Class ParseConfiguration

java.lang.Object
org.attoparser.config.ParseConfiguration
All Implemented Interfaces:
Serializable, Cloneable

public final class ParseConfiguration extends Object implements Serializable, Cloneable

Models a series of parsing configurations that can be applied during document parsing by MarkupParser and its variants SimpleMarkupParser and DOMMarkupParser.

Among others, the parameters that can be configured are:

  • The parsing mode: XML or HTML.
  • Whether to expect XML-well-formed code or not.
  • Whether to perform automatic tag balancing or not.
  • Whether we will allow parsing of markup fragments or just entire documents.

The htmlConfiguration() and xmlConfiguration() static methods act as starting points for configuration. Once one of these pre-initialized configurations has been created, it can be fine-tuned for the user's needs.

Note these configuration objects are mutable, so they should not be modified once they have been passed to a parser in order to initialize it.

Instances of this class can be cloned, so creating a variant of an already-tuned configuration is easy.

Since:
2.0.0
See Also:
  • Field Details

  • Constructor Details

    • ParseConfiguration

      private ParseConfiguration()
  • Method Details

    • htmlConfiguration

      public static ParseConfiguration htmlConfiguration()

      Return an instance of ParseConfiguration containing a valid configuration set for most HTML scenarios.

      Returns:
      a valid default configuration object for HTML parsing.
    • xmlConfiguration

      public static ParseConfiguration xmlConfiguration()

      Return an instance of ParseConfiguration containing a valid configuration set for most XML scenarios.

      Returns:
      a valid default configuration object for XML parsing.
    • getMode

      Return the parsing mode to be used. Can be XML or HTML.

      Depending on the selected mode parsers will behave differently, given HTML has some specific rules which are not XML-compatible (like void elements which might appear unclosed like <meta>.

      Returns:
      the parsing mode to be used.
    • setMode

      public void setMode(ParseConfiguration.ParsingMode mode)

      Specify the parsing mode to be used. Can be XML or HTML.

      Depending on the selected mode parsers will behave differently, given HTML has some specific rules which are not XML-compatible (like void elements which might appear unclosed like <meta>.

      Parameters:
      mode - the parsing mode to be used.
    • isCaseSensitive

      public boolean isCaseSensitive()

      Returns whether validations performed on the parsed document should be case sensitive or not (e.g. attribute names, document root element name, element open vs close elements, etc.)
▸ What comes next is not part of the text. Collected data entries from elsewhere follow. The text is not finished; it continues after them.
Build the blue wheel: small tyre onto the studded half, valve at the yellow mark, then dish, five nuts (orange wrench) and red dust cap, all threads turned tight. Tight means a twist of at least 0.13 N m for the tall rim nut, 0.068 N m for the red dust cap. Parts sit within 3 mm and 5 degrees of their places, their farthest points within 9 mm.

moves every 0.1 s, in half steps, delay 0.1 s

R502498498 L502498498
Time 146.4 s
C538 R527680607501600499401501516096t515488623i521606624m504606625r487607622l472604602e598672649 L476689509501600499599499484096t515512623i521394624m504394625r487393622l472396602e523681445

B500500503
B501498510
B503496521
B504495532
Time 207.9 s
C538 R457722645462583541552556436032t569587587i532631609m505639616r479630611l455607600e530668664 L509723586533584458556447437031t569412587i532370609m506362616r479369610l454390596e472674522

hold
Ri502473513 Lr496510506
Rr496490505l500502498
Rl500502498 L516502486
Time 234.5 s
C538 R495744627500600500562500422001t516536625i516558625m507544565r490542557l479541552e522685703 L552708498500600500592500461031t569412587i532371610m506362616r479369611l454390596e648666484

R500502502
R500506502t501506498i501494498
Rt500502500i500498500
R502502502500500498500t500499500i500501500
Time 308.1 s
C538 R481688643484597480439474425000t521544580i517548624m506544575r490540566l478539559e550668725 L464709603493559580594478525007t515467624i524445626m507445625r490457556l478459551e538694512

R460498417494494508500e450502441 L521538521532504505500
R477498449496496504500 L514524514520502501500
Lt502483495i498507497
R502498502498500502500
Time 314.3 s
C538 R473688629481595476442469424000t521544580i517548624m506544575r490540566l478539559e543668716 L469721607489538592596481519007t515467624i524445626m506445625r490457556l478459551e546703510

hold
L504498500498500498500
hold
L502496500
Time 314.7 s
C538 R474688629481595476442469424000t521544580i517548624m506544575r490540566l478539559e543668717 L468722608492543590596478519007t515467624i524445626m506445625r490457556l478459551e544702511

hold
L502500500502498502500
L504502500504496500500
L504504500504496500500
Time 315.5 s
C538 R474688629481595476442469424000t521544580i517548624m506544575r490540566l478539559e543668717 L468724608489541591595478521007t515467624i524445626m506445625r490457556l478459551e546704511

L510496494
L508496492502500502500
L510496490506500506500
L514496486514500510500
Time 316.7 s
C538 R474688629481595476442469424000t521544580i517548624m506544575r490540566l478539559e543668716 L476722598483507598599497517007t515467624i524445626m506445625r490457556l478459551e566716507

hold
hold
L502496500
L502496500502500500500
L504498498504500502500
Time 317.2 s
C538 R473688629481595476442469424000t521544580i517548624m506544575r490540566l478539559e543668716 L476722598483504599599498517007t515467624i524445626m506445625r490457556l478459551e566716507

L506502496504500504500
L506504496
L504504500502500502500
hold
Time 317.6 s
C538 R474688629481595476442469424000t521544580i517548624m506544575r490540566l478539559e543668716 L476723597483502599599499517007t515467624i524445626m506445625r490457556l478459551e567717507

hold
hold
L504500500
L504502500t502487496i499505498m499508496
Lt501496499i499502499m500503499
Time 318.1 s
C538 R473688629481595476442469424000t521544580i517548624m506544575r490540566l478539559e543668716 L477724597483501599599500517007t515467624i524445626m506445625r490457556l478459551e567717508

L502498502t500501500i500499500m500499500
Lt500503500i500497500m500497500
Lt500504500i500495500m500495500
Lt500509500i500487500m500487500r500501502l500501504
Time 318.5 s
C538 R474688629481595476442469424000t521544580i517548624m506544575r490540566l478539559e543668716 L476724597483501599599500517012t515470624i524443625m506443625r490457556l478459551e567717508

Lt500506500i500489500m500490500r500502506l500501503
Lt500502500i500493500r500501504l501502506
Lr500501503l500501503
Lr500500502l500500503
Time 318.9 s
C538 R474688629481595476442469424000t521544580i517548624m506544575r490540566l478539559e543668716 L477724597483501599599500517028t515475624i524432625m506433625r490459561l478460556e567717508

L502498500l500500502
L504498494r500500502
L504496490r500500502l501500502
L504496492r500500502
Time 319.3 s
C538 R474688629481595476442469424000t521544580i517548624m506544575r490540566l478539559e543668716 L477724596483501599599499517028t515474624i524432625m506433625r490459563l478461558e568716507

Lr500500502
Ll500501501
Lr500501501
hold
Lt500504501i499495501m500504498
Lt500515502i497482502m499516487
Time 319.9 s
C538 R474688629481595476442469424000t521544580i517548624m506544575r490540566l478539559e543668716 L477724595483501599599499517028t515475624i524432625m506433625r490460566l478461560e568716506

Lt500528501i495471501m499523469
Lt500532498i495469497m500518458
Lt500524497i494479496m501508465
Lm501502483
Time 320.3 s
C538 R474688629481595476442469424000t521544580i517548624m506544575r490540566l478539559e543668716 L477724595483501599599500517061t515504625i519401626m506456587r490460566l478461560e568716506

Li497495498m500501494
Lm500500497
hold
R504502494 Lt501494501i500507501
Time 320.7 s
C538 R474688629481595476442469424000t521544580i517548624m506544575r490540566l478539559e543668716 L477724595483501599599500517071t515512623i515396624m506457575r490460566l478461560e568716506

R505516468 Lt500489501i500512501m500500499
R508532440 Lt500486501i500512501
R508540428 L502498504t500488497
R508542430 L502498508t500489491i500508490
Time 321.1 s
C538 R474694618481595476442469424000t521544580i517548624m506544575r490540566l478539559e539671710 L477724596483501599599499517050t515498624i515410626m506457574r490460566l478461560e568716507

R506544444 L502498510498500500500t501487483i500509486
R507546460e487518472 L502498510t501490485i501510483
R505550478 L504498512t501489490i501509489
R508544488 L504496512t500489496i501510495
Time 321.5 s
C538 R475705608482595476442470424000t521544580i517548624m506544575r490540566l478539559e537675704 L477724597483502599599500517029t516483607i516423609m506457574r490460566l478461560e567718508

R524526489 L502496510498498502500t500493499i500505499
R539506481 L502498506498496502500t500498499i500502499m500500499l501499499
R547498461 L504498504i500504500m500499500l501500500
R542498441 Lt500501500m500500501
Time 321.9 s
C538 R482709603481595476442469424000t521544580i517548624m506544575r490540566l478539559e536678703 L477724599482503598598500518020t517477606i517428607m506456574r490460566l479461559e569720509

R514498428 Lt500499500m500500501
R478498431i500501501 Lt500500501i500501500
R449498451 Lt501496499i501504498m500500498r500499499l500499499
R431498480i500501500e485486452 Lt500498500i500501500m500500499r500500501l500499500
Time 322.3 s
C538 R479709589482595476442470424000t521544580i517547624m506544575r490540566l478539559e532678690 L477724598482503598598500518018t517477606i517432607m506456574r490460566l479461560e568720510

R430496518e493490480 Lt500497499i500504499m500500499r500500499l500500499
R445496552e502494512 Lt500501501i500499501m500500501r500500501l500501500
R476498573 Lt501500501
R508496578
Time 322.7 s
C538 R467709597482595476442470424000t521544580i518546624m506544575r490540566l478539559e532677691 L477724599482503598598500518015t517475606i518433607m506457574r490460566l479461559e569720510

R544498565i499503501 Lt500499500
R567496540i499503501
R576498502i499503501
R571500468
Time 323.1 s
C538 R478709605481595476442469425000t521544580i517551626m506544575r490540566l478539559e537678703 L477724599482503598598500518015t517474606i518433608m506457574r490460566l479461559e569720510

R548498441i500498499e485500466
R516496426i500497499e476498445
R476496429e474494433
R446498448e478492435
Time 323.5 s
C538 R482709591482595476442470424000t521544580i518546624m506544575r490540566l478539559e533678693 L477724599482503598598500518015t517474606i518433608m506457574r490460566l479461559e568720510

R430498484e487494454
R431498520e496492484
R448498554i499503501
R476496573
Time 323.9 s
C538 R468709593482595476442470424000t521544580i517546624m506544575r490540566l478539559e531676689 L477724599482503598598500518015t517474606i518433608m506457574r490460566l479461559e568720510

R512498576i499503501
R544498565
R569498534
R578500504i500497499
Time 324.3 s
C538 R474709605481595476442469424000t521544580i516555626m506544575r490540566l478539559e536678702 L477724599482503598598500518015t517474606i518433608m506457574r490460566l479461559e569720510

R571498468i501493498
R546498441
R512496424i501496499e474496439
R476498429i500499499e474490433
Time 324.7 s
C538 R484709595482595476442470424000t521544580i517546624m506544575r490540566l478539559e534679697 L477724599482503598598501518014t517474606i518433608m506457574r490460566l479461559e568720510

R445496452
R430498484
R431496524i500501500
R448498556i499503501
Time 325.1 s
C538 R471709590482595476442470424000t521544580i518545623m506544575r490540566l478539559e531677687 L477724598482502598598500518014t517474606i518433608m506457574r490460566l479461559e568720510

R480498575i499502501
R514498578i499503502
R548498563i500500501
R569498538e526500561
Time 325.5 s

      HTML requires this parameter to be false. Default for XML is true.

      Returns:
      whether validations should be case sensitive or not.
    • setCaseSensitive

      public void setCaseSensitive(boolean caseSensitive)

      Specify whether validations performed on the parsed document should be case sensitive or not (e.g. attribute names, document root element name, element open vs close elements, etc.)

      HTML requires this parameter to be false. Default for XML is true.

      Parameters:
      caseSensitive - whether validations should be case sensitive or not.
    • isTextSplittable

      public boolean isTextSplittable()

      Returns whether text fragments in markup can be split in more than one text node, if it occupies more than an entire buffer in size.

      Default is false.

      Returns:
      whether text fragments can be split or not.
    • setTextSplittable

      public void setTextSplittable(boolean textSplittable)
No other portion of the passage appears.